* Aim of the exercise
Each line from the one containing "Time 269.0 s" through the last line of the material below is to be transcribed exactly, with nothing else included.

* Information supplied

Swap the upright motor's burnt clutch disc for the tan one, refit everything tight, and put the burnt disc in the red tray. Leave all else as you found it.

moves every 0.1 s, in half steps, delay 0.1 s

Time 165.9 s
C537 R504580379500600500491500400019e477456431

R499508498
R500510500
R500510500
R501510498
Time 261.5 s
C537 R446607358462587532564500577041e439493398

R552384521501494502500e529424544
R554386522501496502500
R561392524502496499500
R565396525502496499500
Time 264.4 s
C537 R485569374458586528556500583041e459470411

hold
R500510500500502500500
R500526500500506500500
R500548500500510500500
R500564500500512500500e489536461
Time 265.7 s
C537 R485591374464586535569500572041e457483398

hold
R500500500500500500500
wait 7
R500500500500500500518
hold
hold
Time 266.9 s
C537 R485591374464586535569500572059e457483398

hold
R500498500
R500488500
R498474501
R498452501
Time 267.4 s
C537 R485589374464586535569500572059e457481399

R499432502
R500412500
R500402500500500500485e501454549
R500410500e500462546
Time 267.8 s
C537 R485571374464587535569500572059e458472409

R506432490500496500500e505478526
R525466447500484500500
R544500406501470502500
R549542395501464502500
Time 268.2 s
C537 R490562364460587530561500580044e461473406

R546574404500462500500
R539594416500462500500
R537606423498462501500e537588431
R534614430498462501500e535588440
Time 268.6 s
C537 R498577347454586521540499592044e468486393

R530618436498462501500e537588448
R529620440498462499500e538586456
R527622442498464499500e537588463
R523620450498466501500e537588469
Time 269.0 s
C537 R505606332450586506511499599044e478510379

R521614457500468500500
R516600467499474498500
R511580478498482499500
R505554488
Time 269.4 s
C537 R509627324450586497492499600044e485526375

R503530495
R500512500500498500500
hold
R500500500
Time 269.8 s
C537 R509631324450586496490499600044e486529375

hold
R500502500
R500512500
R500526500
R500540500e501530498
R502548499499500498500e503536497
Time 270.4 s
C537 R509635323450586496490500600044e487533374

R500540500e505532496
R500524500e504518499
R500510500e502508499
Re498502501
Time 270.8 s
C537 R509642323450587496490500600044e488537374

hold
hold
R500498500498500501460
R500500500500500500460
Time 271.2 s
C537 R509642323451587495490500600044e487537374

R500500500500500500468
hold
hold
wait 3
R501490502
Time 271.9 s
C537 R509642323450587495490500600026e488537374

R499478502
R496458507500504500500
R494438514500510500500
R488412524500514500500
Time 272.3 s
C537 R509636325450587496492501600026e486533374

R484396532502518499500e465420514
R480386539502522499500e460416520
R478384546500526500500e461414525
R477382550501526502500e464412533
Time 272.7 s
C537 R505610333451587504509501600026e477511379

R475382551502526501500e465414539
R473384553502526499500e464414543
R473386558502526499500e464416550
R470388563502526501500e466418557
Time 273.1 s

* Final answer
Time 269.0 s
C537 R505606332450586506511499599044e478510379

R521614457500468500500
R516600467499474498500
R511580478498482499500
R505554488
Time 269.4 s
C537 R509627324450586497492499600044e485526375

R503530495
R500512500500498500500
hold
R500500500
Time 269.8 s
C537 R509631324450586496490499600044e486529375

hold
R500502500
R500512500
R500526500
R500540500e501530498
R502548499499500498500e503536497
Time 270.4 s
C537 R509635323450586496490500600044e487533374

R500540500e505532496
R500524500e504518499
R500510500e502508499
Re498502501
Time 270.8 s
C537 R509642323450587496490500600044e488537374

hold
hold
R500498500498500501460
R500500500500500500460
Time 271.2 s
C537 R509642323451587495490500600044e487537374

R500500500500500500468
hold
hold
wait 3
R501490502
Time 271.9 s
C537 R509642323450587495490500600026e488537374

R499478502
R496458507500504500500
R494438514500510500500
R488412524500514500500
Time 272.3 s
C537 R509636325450587496492501600026e486533374

R484396532502518499500e465420514
R480386539502522499500e460416520
R478384546500526500500e461414525
R477382550501526502500e464412533
Time 272.7 s
C537 R505610333451587504509501600026e477511379

R475382551502526501500e465414539
R473384553502526499500e464414543
R473386558502526499500e464416550
R470388563502526501500e466418557
Time 273.1 s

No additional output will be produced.